Wondering how one can solve using Mathematica...

Lots of two board lengths needed: 19" and 7" Using multiple 2x4s, 8' long, or 96" each.

What's the best combination of the 19" and 7" pieces to cut per 2x4 so as to minimize loss?

19x + 7y <= 96

Thanks!

6 Replies
Posted 1 year ago

Here's how you can do it in Mathematica:

Define the problem and variables: Let x be the number of 19" pieces to cut from each 2x4, and y be the number of 7" pieces to cut from each 2x4.

Define the objective function: The objective is to minimize the waste, which can be represented as (96 - (19x + 7y)), as 96 is the length of each 2x4 and (19x + 7y) is the total length of pieces cut from it.

Set up the constraints: You have the constraint that the total length of pieces cut from each 2x4 cannot exceed 96 inches, so the constraint is (19x + 7y <= 96).

Use Mathematica to solve the linear programming problem:

(* Load the LinearProgramming package *) Needs["LinearProgramming`"]

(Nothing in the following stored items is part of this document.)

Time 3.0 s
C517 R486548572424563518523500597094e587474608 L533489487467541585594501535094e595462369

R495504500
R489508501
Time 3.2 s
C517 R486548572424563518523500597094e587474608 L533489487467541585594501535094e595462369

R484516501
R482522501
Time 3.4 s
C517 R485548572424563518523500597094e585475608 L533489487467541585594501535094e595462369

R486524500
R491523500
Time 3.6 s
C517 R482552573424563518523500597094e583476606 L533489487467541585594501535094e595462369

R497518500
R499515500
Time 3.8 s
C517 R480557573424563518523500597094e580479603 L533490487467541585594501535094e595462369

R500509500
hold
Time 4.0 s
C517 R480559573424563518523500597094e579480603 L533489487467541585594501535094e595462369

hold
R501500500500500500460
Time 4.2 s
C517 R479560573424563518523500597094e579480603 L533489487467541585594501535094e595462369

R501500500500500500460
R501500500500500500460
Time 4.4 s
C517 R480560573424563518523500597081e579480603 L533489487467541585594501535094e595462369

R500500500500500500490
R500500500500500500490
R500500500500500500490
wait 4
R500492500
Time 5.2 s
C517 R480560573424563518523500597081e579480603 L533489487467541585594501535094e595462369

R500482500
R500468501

(* Define the objective function coefficients and constraints *) objectiveCoefficients = {19, 7}; constraintsMatrix = {{19, 7}}; constraintsVector = {96};

(* Set up the optimization problem *) solution = LinearProgramming[objectiveCoefficients, constraintsMatrix, constraintsVector];

(* Extract the values of x and y from the solution *) {x, y} = solution;

(* Calculate the waste *) waste = 96 - (19x + 7y);

(* Print the results *) Print["Number of 19\" pieces (x) per 2x4: ", x]; Print["Number of 7\" pieces (y) per 2x4: ", y]; Print["Waste: ", waste, " inches"];

POSTED BY: Mark lee

Thanks Mark. Really clear.

I forgot I had chosen 19" because 96"/5 already minimizes the waste in cutting a 2x4 of that length.

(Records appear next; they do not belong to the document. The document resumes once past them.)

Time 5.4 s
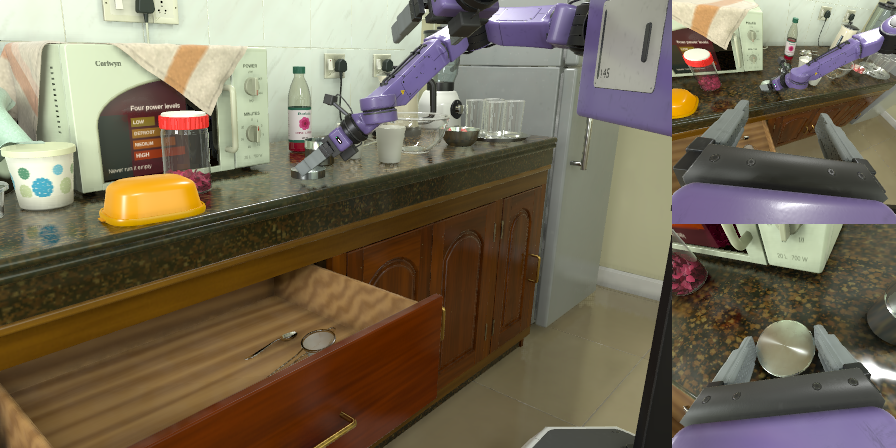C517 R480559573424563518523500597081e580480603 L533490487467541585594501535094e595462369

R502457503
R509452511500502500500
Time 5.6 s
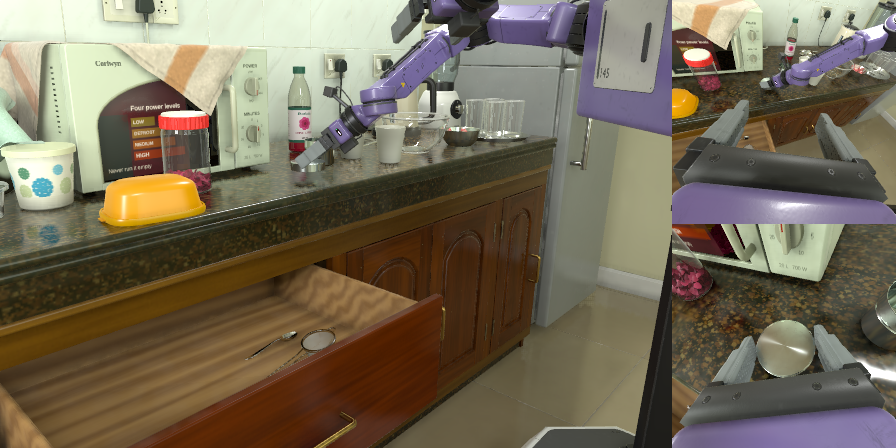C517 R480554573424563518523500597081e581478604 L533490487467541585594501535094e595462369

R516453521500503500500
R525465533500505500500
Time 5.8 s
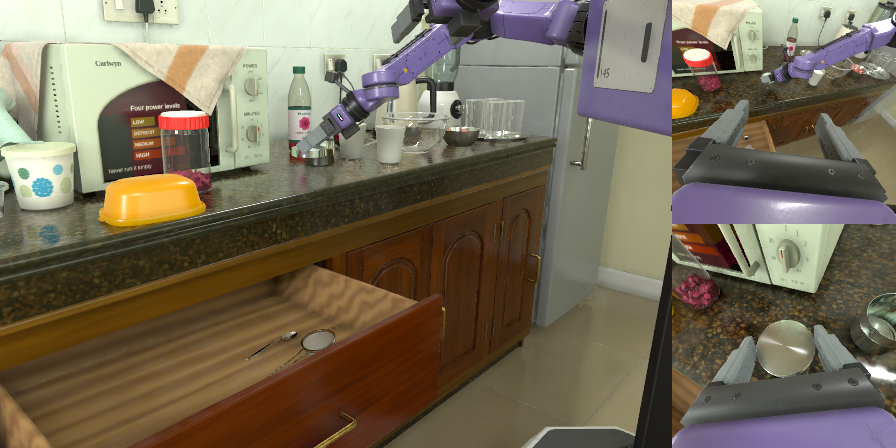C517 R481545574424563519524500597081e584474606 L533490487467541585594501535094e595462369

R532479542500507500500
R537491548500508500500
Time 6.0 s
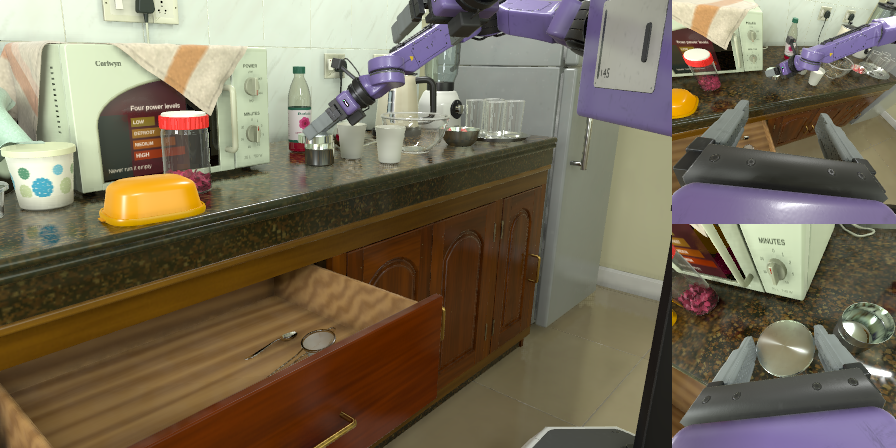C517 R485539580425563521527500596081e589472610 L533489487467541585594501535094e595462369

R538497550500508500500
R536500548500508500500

But I'm still curious how Mathematica would solve such an optimization problem.

Don't forget the kerf of the saw. And you might want to square the end of the 2x4 before you start depending on the project. And "lots" probably might not lead to a good answer (e.g. eleven times as many 7" pieces as 19" ones).

POSTED BY: Michael Rogers

Here is one way:

model = 96 - 19 x - 7 y;
sols0 = List @@ Reduce[model >= 0, {x, y}, NonNegativeIntegers];
sols = SortBy[{#, Simplify[model, #]} & /@ sols0, Last];
(* result: *)
First[sols]
(*  Out{x\[Equal]1&&y\[Equal]11,0}   *)
POSTED BY: Henrik Schachner

Plugged your suggestion in and got:

{x == 1 && y == 11, 0}

Hmmm....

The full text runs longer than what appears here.